XHRO-FM
- Zapopan, Jalisco; Mexico;
- Broadcast area: Guadalajara
- Frequency: 95.5 MHz
- Branding: La Mejor

Programming
- Format: Regional Mexican

Ownership
- Owner: MVS Radio; (Stereorey México, S.A.);
- Sister stations: XHMA-FM, XHLC-FM

History
- First air date: December 17, 1968 (concession)

Technical information
- Licensing authority: CRT
- Class: C1
- ERP: 88.43 kW
- HAAT: 51.18 meters (167.9 ft)
- Transmitter coordinates: 20°40′53″N 103°25′28″W﻿ / ﻿20.68151°N 103.42448°W

Links
- Webcast: Listen live
- Website: lamejor.com.mx/guadalajara

= XHRO-FM =

Radio station in Zapopan/Guadalajara, Jalisco, Mexico

XHRO-FM is a radio station on 95.5 FM in Guadalajara.

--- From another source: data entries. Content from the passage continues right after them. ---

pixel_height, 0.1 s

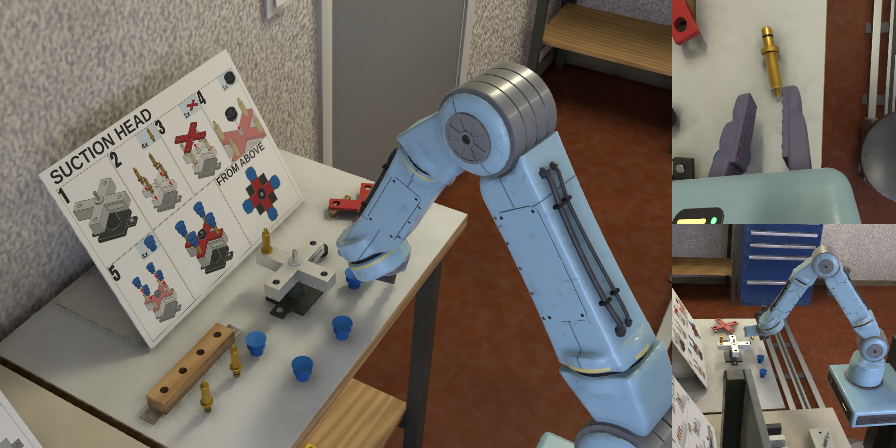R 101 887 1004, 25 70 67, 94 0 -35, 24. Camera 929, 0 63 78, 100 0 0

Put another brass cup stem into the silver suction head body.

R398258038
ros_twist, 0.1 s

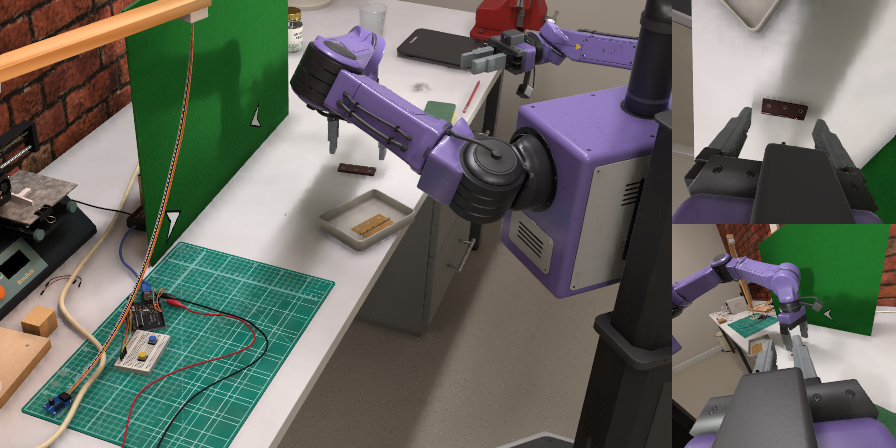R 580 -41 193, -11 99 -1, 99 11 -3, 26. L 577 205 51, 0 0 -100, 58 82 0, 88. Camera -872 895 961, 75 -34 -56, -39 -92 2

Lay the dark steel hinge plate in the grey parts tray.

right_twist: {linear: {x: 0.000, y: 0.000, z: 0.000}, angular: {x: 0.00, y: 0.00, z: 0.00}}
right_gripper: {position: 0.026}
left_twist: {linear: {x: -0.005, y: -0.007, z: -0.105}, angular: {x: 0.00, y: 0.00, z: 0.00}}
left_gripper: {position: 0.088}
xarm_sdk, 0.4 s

The station is owned by MVS Radio and carries its La Mejor Regional Mexican format.

==History==
XHRO received its first concession on December 17, 1968. It was owned by Elsa Gabriela Guajardo de Vargas, the wife of MVS founder Joaquín Vargas Gómez.

The station carried the Stereorey classic and contemporary music format until September 2, 2002. As with other Stereorey stations, it first shifted to a newer music mix as Best FM before flipping to La Mejor on November 1, 2005.